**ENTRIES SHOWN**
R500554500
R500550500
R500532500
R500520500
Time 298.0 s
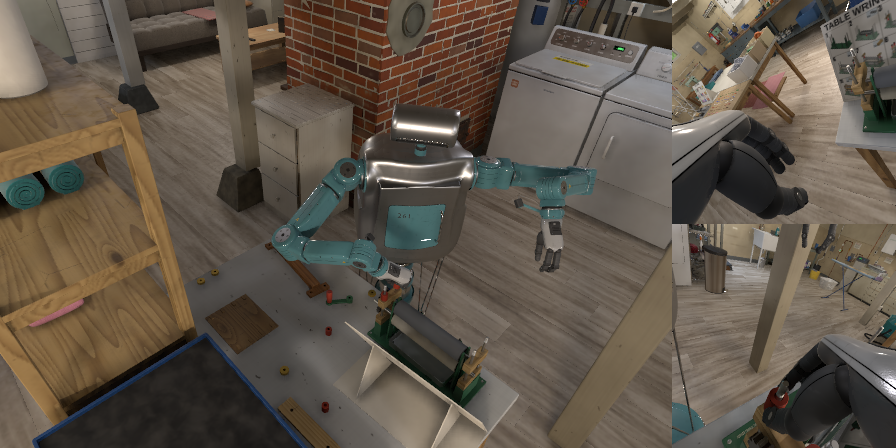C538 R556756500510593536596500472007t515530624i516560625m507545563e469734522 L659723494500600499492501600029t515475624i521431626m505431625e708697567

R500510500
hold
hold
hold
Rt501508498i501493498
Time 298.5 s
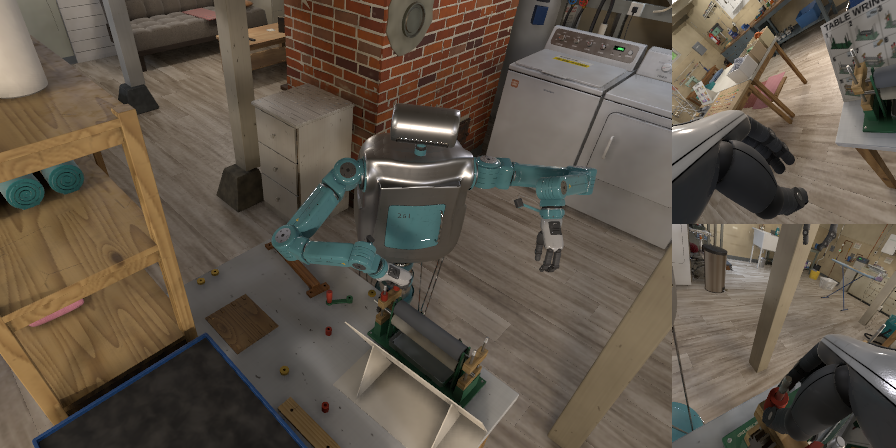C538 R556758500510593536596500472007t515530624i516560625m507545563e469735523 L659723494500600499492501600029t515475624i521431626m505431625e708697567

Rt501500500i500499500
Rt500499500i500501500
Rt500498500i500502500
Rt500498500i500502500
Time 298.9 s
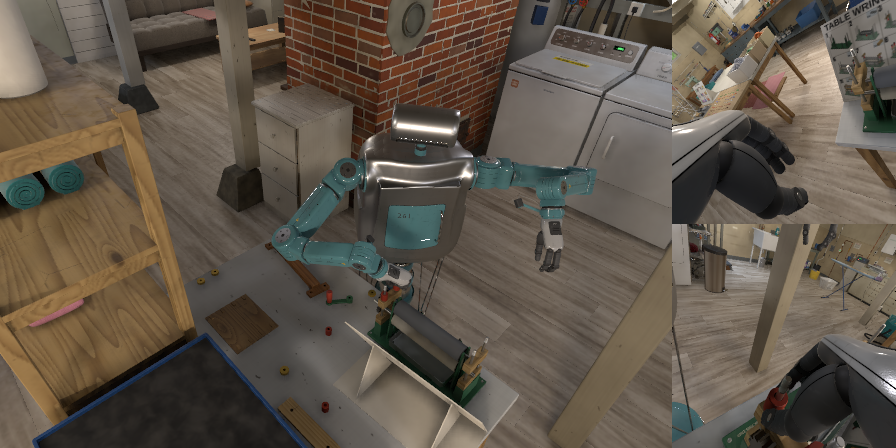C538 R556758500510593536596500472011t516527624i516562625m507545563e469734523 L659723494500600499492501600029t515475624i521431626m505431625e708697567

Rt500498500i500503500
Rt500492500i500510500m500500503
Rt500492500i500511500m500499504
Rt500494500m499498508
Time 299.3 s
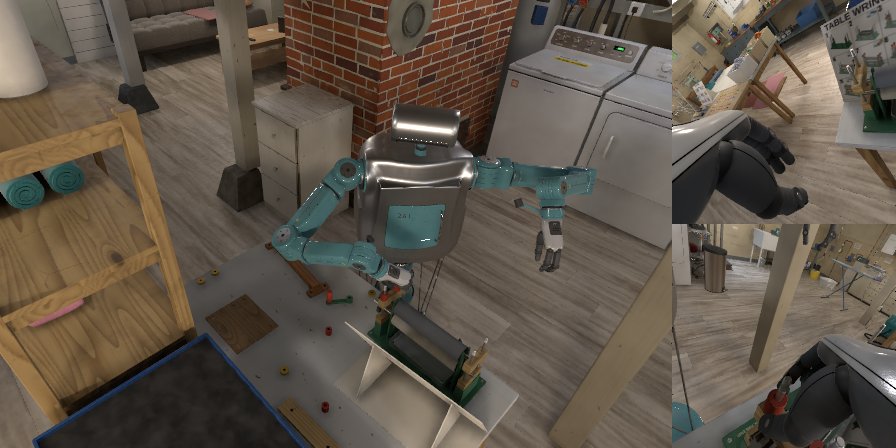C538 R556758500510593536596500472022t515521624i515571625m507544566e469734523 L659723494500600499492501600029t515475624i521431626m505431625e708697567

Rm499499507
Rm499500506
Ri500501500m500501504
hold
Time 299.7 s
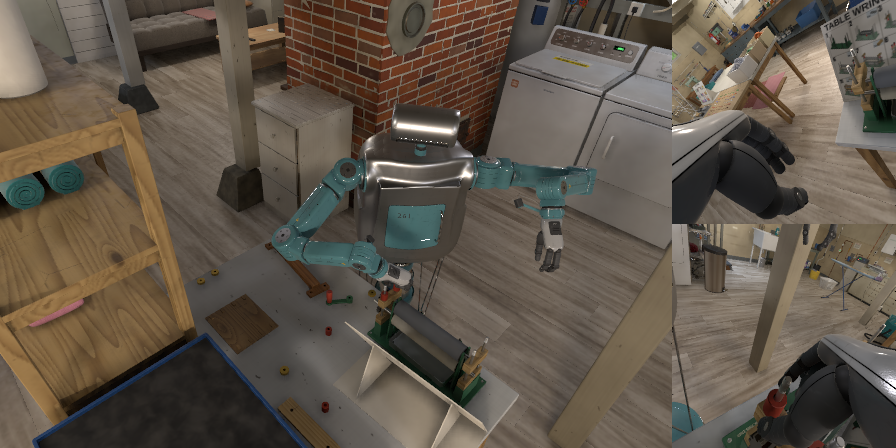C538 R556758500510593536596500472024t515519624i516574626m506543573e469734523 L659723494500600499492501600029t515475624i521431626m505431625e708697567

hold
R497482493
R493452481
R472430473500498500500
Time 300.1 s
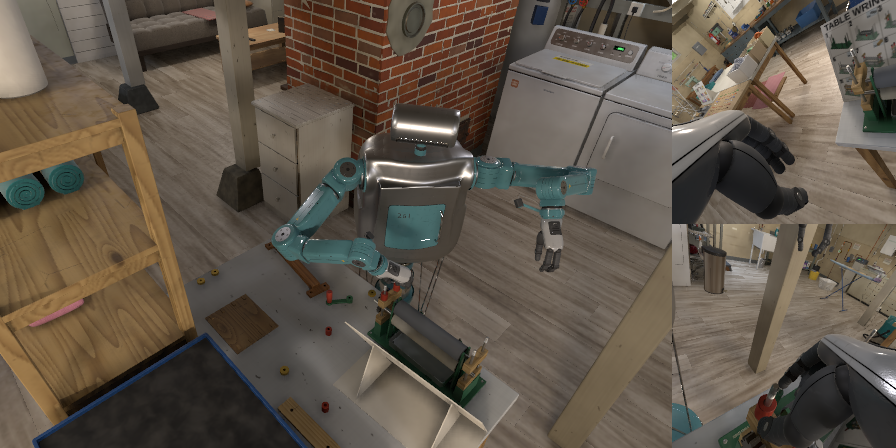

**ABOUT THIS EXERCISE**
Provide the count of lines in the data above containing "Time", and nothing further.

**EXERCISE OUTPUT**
6